Bruno Martin est considéré comme un pionnier du vin bio, et ce, pas uniquement dans la région du Seeland bernois. Ce vigneron peu conventionnel se bat depuis 25 ans pour la biodiversité dans les vignes. C’est un véritable passionné de la faune et de la flore. Ses valeurs sont nobles, ses vins ont été plusieurs fois primés.


Elle fait partie intégrante de l’ADN de l’agriculture biologique. Que signifie la biodiversité pour vous?



Un équilibre écologique stable, une interaction entre les auxiliaires, les parasites et les surfaces de compensation. Contrairement à ce que beaucoup de gens pensent, la biodiversité ne vient pas s’ajouter à autre chose dans le sens: le champ est ici et la diversité des espèces est là. L’aménagement d’une surface de compensation à côté de deux hectares de pommes de terre, cela est loin d’être suffisant. Ce qui est essentiel, c’est l’interaction au sein même des cultures. Les vignobles en sont un excellent exemple.

Pourquoi précisément les vignobles?



La viticulture est souvent pratiquée là où l’agriculture n’est pas ou peu appropriée. Par exemple, dans les zones difficiles d’accès, telles que les pentes abruptes, où le travail est fastidieux car – comme ici à Gléresse – les terrains ne sont pas adaptés aux tracteurs et aux machines. Dans les vignes, des structures appropriées telles que têtes rocheuses, steppes rocheuses, haies, surfaces rudérales ou chênaies pubescentes sont déjà présentes. La biodiversité fonctionne bien ici car elle fait partie de la culture.

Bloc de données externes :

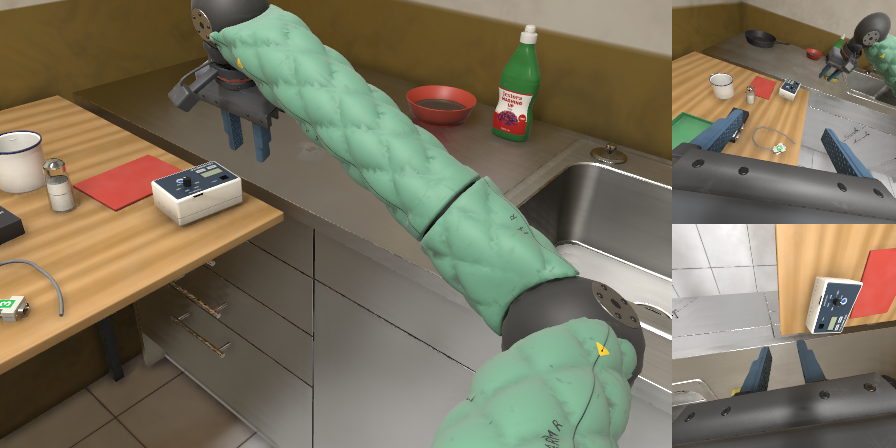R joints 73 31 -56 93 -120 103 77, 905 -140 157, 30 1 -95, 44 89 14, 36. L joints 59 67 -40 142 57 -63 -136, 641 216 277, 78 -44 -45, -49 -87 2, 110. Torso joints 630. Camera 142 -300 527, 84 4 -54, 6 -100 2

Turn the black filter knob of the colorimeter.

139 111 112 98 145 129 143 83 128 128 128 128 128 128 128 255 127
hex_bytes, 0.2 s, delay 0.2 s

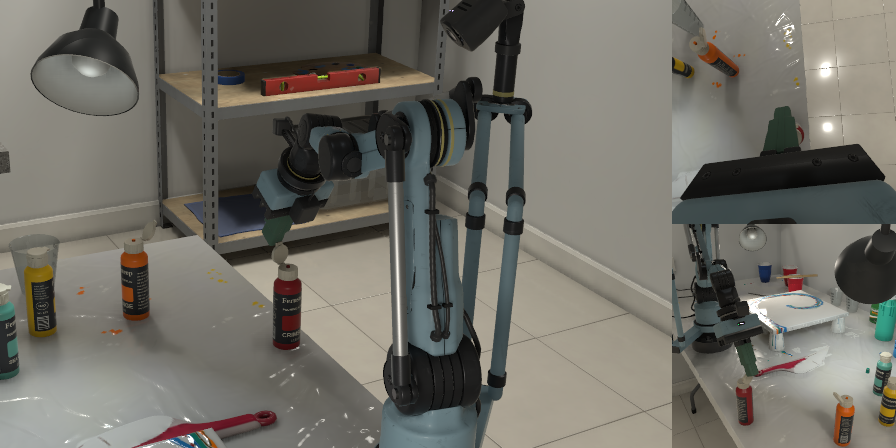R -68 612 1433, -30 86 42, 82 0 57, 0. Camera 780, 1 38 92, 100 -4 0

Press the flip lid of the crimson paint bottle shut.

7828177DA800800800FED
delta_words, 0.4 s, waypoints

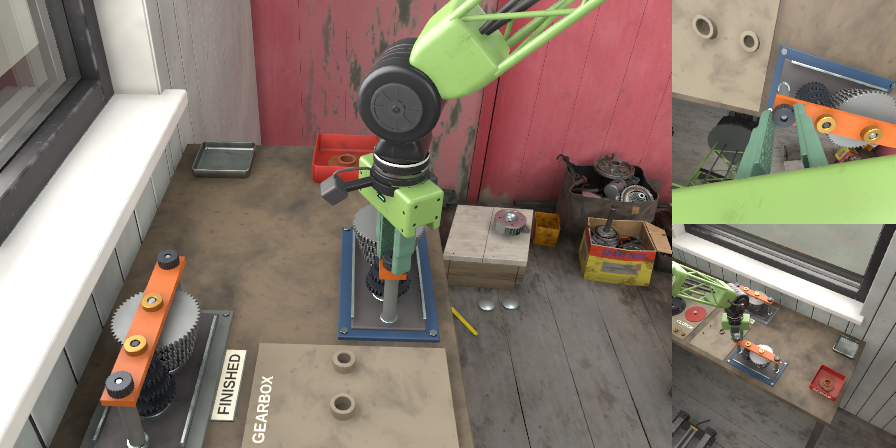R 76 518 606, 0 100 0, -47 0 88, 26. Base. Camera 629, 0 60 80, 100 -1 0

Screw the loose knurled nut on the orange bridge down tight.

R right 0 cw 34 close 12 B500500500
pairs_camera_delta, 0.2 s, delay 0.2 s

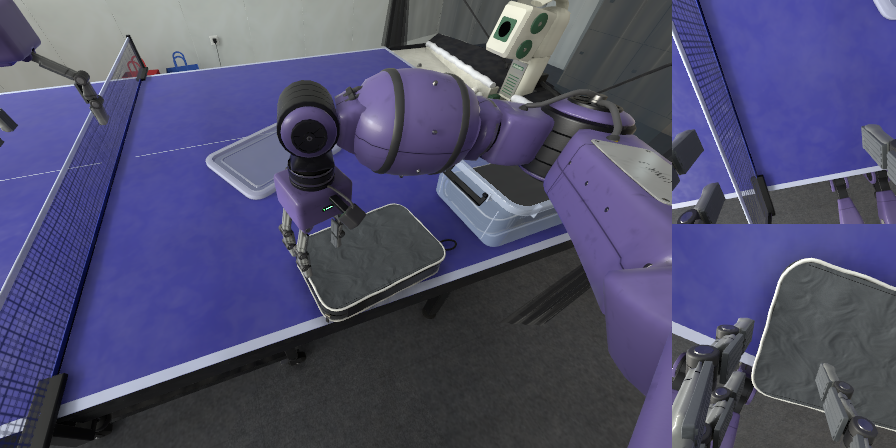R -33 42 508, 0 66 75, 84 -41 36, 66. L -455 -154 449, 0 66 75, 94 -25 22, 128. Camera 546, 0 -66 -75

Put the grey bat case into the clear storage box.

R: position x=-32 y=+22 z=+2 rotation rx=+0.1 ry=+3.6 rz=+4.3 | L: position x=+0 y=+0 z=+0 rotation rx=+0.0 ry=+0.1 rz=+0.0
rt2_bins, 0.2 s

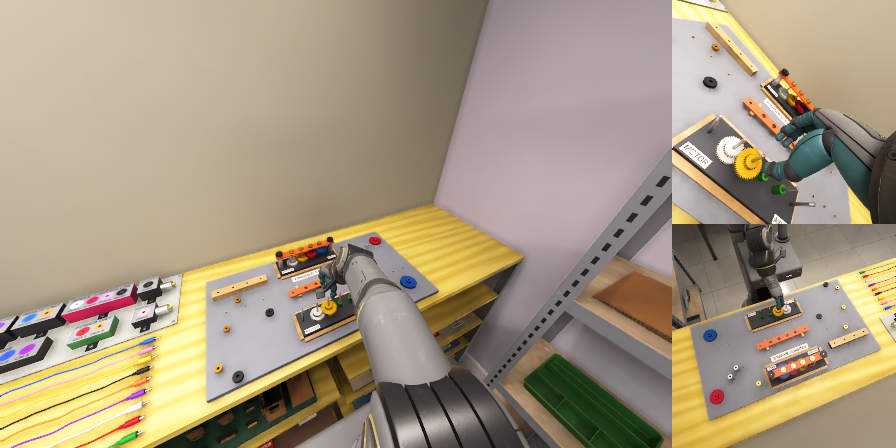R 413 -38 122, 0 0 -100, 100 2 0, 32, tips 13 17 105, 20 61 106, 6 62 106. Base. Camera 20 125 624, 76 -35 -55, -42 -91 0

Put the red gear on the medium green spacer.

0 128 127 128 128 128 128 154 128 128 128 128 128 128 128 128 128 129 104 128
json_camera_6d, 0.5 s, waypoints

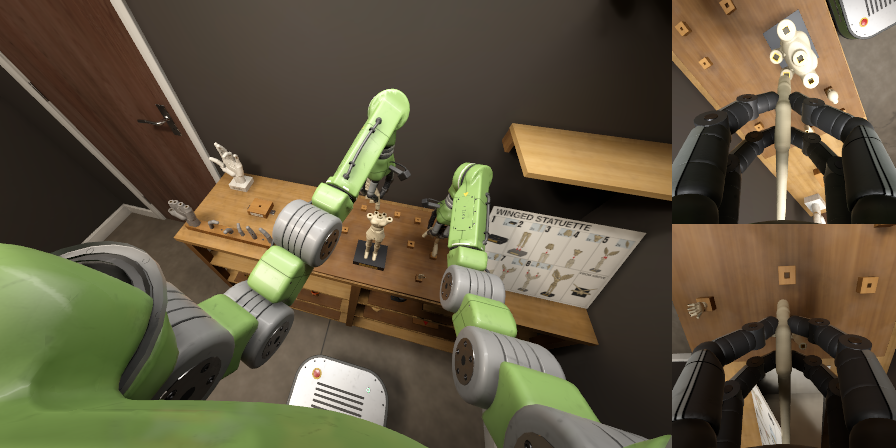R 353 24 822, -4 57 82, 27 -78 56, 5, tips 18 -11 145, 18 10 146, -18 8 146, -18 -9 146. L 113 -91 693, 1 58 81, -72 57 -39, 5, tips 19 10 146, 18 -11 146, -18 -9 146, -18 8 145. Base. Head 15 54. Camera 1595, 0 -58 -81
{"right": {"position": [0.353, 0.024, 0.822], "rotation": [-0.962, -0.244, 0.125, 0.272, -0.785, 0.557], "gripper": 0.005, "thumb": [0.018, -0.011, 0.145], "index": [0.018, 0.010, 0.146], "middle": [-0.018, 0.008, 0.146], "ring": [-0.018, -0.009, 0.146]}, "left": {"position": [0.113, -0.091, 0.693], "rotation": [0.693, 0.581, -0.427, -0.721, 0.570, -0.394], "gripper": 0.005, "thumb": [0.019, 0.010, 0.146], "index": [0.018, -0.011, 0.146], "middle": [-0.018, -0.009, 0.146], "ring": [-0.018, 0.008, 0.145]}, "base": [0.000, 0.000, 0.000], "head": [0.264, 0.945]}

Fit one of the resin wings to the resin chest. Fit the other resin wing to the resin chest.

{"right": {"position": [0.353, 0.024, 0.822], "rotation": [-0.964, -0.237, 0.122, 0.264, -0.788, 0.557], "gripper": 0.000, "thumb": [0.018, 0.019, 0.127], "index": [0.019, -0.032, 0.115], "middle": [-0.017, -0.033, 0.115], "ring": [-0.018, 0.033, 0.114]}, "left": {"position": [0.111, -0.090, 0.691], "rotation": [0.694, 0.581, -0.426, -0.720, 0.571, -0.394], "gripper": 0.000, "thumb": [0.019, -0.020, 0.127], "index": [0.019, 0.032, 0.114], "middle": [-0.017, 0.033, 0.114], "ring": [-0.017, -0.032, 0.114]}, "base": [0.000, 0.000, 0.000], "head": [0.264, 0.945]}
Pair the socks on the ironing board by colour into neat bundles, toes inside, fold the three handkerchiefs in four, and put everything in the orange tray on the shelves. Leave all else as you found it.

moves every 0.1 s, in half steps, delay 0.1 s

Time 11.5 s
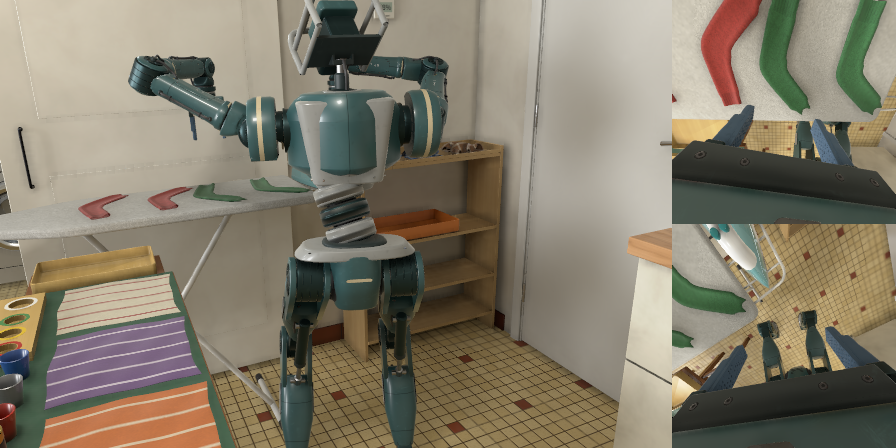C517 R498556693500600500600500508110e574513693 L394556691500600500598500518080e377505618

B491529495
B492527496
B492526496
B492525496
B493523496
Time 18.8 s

À quoi pensez-vous en particulier?



Aux églantiers, lierres, buissons, haies, arbres haute-tige, tas de pierres. Ils fournissent des abris et de la nourriture aux belettes, serpents, lézards, oiseaux, papillons et insectes. Notre travail a également un impact sur la diversité invisible présente dans le sol. Selon Ueli Remund, 245 espèces vivent dans un vignoble. Dans un champ de maïs, vous n’en trouvez guère plus de deux, avec un peu de chance et de la végétation, peut-être entre 20 et 30. Lorsque j’ai débuté, je voulais avoir dans mes vignes autant d’espèces que possible et un équilibre écologique stable. Dès 1981, j’ai arraché les vignes, arrêté de pulvériser et ç’a été un échec total. L’acariose, l’araignée rouge et l’acarien jaune m’ont alors ouvert les yeux. Mais une fois que suffisamment d’espèces se sont établies, cela fonctionne. Aujourd’hui, je sais qu’il n’est pas nécessaire d’en avoir beaucoup. Et tout doit se passer au sein des cultures, pas en dehors. Sinon, nous ne pourrons pas renoncer aux produits dont nous ne voulons plus dans l’agriculture biologique.



Qu’est-ce qui nuit à la biodiversité?



L’ignorance, la facilité et l’habitude de continuer tout simplement à appliquer ce qu’on a appris. Au début des années 90, j’étais le cinglé d’écolo, ici. Mes vignes n’étaient vraiment pas belles à voir, au début. Seule ma conviction que j’étais sur la bonne voie et que le système allait s’équilibrer m’a donné l’assurance nécessaire pour continuer. Sinon, j’aurais craqué. Pourquoi se contenter d’un rendement peu élevé quand il pourrait être plus beaucoup important? La société et l’environnement exercent une pression énorme. C’est pourquoi, rares sont ceux qui l’ont fait à l’époque.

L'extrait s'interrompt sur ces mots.